In Chicago, Julie (Aimee Teegarden) has stayed with Matt (Zach Gilford) during the weekend and eventually decides to stay a little longer. The two end up rekindling their relationship, but, while Matt likes her around, he is curious over why she is not at college. Julie eventually opens up about the affair and the shaming incident, to which Matt reassures her that she shouldn't let that take the best from her. At Dillon, Tami (Connie Britton) decides to help Epyck (Emily Rios) in passing her Texas History exam. However, a teacher accuses Epyck of stealing money, which she denies. As they get into an argument, Epyck accidentally pushes Tami against a window. Despite Tami's protests, Epyck is arrested and is relocated to a new foster home. Eric comforts Tami, telling her she did everything she could to help her.

Mindy (Stacey Oristano) starts feeling sick at work, eventually discovering that she is pregnant again. While Becky (Madison Burge) and Billy (Derek Phillips) are ecstatic, Mindy is not content, feeling that their income won't be enough to raise another child. Eric informs Vince that Luke will be the QB2 for the next games, telling him to teach Luke the team’s strategies. However, Vince refuses to do it, and gets into a heated argument with Jess (Jurnee Smollett), which results in their break-up. When Eric finds out that Vince refused to do what he asked, he informs Vince that he will be benched and replaced by Luke for the next game, disappointing him.

During their next game, Luke disappoints as the quarterback and even asks Eric to get Vince back on the game. He refuses, staying firm on his decisions, and advices him to prove his worth. Luke eventually leads the team to a comeback, winning the game and earning a spot in the playoffs. After the game, Luke introduces Becky as his girlfriend to his parents and they agree to go dining. Back in Chicago, Matt bids farewell to a heading-back-to-college Julie, assuring her that everything will work out as they both reaffirm their love for each other.

==Production==
===Development===
The episode was written by executive producer David Hudgins, and directed by Chris Eyre. This was Hudgins' tenth writing credit, and Eyre's second directing credit.

==Reception==
===Viewers===
In its original American broadcast on NBC, "Gut Check" was seen by an estimated 3.07 million household viewers with a 0.9/4 in the 18–49 demographics. This means that 0.9 percent of all households with televisions watched the episode, while 4 percent of all of those watching television at the time of the broadcast watched it. This was a 5% increase in viewership from the previous episode, which was watched by an estimated 2.91 million household viewers with a 0.8/3 in the 18–49 demographics.

===Critical reviews===
"Gut Check" received critical acclaim. Keith Phipps of The A.V. Club gave the episode an "A–" grade and wrote, "All this is remarkably well handled by all involved. The Vince storyline has burned slowly but intensely all season and it now feels all the more explosive for the time it's taken. Superstars don't become ego casualties overnight. Bonds don't fray quickly and the show has made us feel the strain before the snap. That the show has given no suggestion it will end well makes it all the more effective."

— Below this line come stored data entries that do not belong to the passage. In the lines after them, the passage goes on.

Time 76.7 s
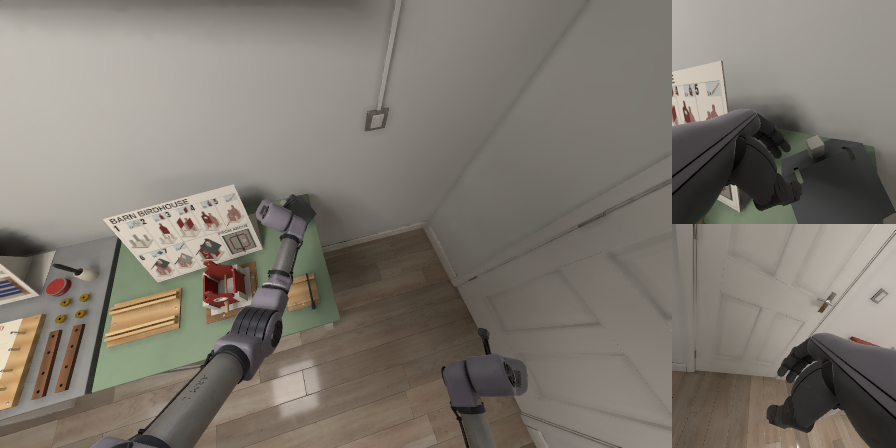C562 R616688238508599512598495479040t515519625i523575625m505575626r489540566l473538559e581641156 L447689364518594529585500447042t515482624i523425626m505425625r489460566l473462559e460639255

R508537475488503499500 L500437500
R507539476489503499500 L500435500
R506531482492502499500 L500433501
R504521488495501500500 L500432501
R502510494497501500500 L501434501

Alan Sepinwall of HitFix wrote, "'Gut Check' is all about reality beating the holy hell out of fantasy, as almost nothing turns out the way our characters have planned it." Ken Tucker of Entertainment Weekly wrote, "one of the things that makes FNL so engrossing is its willingness to go off in all sorts of directions, some of which pay off magnificently, while others pay off aimlessly. Such is life. And TV. This week’s episode, “Gut Check,” took a number of off-the-field swerves that may or may not pay off."

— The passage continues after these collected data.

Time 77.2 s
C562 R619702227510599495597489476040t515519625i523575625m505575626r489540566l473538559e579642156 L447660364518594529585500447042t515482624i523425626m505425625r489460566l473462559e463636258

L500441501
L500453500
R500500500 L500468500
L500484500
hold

Andy Greenwald of Vulture wrote, "'Gut Check,' while a definite dip in quality from the last few (excellent) episodes, is made considerably worse by sacrificing any shred of gridiron plausibility in pursuit of compelling story." Jen Chaney of The Washington Post wrote, "The Lions managed to squeak out a win, making Luke the hero, but playing the farm boy was clearly a risky move on Eric's part."

Leigh Raines of TV Fanatic gave the episode a 4 star out of 5 rating and wrote, "Things are falling apart for the residents of Dillon, Texas. In "Gut Check" everyone had some sort of assessment or evaluation to make." Television Without Pity gave the episode an "A–" grade.